No todos piensan igual. Nunca lo harán. Y esa es precisamente la esencia de la democracia. Porque una democracia fuerte no es aquella donde todos coinciden. Es aquella donde las diferencias se convierten en acuerdos y donde el respeto es más grande que el enojo.

La verdadera lucha nunca ha sido entre costarricenses. Nuestra lucha es contra la delincuencia que amenaza nuestros barrios, contra el narcotráfico que quiere arrebatarles el futuro a nuestras juventudes, contra la pobreza que limita oportunidades, contra la corrupción que traiciona la confianza del pueblo, contra el desperdicio de los recursos públicos, contra todo aquello que impide que una familia viva con dignidad.

Esos son nuestros verdaderos adversarios. Y mientras nosotros nos enfrentamos entre nosotros, ellos avanzan.

Nuestras personas jóvenes merecen ver algo distinto; merecen ver líderes y lideresas que sepan debatir sin destruir.

Que sepan defender sus ideas sin descalificar a las personas. Que comprendan que el respeto nunca será una señal de debilidad, sino la mayor fortaleza de una democracia.

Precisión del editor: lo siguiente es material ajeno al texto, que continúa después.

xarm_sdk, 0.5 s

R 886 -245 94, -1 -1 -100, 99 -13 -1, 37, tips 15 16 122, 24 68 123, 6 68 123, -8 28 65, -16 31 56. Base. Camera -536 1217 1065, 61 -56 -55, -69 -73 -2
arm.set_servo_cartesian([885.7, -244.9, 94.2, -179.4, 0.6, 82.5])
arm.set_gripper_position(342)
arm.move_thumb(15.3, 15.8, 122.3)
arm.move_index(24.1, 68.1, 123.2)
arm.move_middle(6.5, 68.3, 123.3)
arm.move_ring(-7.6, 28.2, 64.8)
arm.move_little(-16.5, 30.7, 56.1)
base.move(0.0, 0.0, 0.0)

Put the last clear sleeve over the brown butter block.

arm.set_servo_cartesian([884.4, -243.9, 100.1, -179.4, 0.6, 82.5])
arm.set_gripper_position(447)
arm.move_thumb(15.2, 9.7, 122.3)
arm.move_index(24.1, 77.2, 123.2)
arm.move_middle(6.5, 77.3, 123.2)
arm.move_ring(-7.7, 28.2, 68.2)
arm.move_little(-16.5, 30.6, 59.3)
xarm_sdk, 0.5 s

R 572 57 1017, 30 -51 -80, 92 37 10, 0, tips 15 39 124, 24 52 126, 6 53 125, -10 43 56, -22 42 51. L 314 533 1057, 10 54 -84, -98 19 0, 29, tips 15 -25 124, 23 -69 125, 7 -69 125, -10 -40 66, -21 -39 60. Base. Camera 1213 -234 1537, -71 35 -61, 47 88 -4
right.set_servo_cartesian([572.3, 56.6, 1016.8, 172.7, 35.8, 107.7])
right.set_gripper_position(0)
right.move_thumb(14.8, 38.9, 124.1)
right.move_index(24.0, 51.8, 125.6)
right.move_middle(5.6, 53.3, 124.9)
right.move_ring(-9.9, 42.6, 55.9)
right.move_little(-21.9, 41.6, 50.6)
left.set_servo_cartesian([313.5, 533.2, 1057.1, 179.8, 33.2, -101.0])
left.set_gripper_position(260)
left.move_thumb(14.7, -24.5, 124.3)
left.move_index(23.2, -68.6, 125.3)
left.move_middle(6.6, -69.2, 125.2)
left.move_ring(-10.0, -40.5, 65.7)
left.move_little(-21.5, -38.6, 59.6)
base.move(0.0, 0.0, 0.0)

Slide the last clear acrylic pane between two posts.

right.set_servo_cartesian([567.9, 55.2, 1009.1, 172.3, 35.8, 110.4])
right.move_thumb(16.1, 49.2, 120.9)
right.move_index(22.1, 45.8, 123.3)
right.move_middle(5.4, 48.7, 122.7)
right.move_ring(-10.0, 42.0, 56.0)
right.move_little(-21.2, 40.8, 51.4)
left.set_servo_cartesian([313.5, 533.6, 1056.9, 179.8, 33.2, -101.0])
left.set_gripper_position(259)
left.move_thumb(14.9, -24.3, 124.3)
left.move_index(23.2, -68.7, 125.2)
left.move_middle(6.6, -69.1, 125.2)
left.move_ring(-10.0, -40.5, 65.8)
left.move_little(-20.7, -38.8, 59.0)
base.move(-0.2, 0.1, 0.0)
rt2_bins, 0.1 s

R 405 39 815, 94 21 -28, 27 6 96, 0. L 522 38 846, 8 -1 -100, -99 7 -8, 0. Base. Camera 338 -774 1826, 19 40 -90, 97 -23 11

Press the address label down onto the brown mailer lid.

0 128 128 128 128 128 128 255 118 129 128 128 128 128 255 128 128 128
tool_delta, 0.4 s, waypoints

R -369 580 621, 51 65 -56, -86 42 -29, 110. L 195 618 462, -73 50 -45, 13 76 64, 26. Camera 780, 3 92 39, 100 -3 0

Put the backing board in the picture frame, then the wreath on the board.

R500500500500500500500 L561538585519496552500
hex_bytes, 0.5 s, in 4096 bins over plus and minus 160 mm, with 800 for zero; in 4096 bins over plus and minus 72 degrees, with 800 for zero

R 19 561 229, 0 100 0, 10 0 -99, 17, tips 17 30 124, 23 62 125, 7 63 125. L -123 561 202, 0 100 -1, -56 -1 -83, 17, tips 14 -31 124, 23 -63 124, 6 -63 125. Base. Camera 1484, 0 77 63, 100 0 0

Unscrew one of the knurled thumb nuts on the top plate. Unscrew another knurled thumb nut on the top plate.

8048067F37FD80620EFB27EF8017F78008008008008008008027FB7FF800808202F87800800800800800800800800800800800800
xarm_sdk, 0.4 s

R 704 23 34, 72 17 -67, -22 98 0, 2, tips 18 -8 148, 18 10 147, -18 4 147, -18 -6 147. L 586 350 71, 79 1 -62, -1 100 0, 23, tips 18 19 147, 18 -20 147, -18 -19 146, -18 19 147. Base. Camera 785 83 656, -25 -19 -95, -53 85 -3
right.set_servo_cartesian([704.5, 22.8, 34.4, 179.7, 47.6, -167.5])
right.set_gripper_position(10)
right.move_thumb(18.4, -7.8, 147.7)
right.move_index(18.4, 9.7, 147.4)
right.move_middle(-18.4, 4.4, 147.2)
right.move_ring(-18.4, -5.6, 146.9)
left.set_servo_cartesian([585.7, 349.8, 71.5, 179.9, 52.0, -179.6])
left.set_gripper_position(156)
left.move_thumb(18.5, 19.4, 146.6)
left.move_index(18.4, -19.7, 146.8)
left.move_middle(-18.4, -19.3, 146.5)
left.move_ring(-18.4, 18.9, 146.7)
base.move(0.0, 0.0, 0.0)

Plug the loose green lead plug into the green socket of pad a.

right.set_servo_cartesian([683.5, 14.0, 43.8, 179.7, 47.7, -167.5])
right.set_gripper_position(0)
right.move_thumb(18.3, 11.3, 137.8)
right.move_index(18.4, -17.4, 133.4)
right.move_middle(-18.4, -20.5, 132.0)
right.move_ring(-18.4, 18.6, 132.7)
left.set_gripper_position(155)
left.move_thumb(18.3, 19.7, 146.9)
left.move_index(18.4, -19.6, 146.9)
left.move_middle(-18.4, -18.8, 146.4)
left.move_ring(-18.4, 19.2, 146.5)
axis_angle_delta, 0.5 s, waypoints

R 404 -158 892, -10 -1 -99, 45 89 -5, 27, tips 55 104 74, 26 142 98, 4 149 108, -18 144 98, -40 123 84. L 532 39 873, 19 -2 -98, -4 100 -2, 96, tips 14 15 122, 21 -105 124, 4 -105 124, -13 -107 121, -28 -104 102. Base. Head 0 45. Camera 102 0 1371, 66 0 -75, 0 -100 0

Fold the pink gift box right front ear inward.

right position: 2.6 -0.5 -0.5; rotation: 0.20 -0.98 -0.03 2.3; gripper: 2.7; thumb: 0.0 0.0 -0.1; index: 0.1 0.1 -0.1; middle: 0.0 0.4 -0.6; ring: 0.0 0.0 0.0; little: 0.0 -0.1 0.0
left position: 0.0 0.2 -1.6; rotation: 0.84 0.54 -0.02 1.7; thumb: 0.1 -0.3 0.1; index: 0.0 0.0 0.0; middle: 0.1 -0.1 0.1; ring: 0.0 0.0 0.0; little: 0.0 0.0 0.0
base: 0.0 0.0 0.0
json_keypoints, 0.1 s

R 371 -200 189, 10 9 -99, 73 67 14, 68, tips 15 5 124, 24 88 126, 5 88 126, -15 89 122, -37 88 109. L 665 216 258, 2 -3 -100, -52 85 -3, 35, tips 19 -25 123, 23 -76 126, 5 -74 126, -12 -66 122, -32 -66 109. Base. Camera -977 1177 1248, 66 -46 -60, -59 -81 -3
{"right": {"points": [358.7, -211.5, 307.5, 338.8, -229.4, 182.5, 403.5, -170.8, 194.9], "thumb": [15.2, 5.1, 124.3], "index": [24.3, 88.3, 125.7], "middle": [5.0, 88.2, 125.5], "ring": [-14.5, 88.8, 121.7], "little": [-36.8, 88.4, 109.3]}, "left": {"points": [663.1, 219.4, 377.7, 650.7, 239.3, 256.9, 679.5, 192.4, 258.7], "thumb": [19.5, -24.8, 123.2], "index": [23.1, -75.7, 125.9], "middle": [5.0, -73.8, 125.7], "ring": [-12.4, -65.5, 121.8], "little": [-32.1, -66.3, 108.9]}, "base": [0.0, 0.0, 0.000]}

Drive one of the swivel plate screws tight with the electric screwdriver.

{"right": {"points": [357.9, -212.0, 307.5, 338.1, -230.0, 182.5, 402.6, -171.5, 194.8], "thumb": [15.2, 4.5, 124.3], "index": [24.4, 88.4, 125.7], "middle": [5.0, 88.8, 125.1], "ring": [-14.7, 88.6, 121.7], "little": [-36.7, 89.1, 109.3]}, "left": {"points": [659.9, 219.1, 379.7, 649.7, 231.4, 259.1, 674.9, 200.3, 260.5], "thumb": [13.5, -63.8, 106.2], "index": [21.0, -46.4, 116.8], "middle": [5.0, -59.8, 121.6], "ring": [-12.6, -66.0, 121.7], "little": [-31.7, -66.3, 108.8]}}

Por eso hoy quiero hacer un llamado, no desde la política, sino desde el corazón de un costarricense; bajemos las lanzas, guardemos los escudos, volvamos a estrecharnos las manos con la confianza de que, como usted y como yo, cuando nos damos ese apretón de manos y nos vemos a los ojos, estamos seguros que por Costa Rica, hemos acordado lo mejor. No para dejar de pensar diferente, sino para recordar que ningún costarricense que ame esta tierra bendita, debería ser tratado como enemigo.

Que nuestras voces sirvan para construir, que nuestras diferencias sirvan para encontrar mejores soluciones y que nuestras instituciones, cada una desde su responsabilidad, sigan siendo el reflejo de una democracia que ha sabido superar enormes desafíos.

Porque al final del día, cuando se apagan los micrófonos, terminan las sesiones, concluyen los juicios y se cierran las puertas de las instituciones…

Todos volvemos a casa bajo una misma bandera, todos compartimos un mismo sueño. Y todos tenemos el mismo deber, dejarles un mejor país a quienes vienen detrás.

¡Costa Rica no necesita que unos venzan a otros! ¡Costa Rica necesita que todos volvamos a vencer juntos!